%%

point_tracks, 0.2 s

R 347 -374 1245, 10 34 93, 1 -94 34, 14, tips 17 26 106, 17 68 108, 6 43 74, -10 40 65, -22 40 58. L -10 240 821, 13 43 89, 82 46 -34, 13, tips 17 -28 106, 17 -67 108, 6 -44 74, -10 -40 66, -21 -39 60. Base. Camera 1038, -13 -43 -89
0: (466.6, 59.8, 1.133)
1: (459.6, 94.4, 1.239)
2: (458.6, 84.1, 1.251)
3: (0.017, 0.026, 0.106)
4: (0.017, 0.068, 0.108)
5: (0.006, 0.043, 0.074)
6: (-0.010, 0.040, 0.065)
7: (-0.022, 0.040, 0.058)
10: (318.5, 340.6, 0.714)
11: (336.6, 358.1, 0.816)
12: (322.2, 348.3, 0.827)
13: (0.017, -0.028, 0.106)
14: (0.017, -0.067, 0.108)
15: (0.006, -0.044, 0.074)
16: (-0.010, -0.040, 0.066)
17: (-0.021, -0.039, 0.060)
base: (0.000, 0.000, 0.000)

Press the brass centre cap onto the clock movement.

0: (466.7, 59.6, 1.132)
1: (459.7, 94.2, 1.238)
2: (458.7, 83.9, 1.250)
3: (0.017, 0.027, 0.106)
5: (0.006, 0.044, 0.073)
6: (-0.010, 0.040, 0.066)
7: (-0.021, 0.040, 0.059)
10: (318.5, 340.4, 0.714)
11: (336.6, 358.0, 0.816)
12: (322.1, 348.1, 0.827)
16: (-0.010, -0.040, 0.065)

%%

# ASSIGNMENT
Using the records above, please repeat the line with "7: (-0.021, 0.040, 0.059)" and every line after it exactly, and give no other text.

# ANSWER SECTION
7: (-0.021, 0.040, 0.059)
10: (318.5, 340.4, 0.714)
11: (336.6, 358.0, 0.816)
12: (322.1, 348.1, 0.827)
16: (-0.010, -0.040, 0.065)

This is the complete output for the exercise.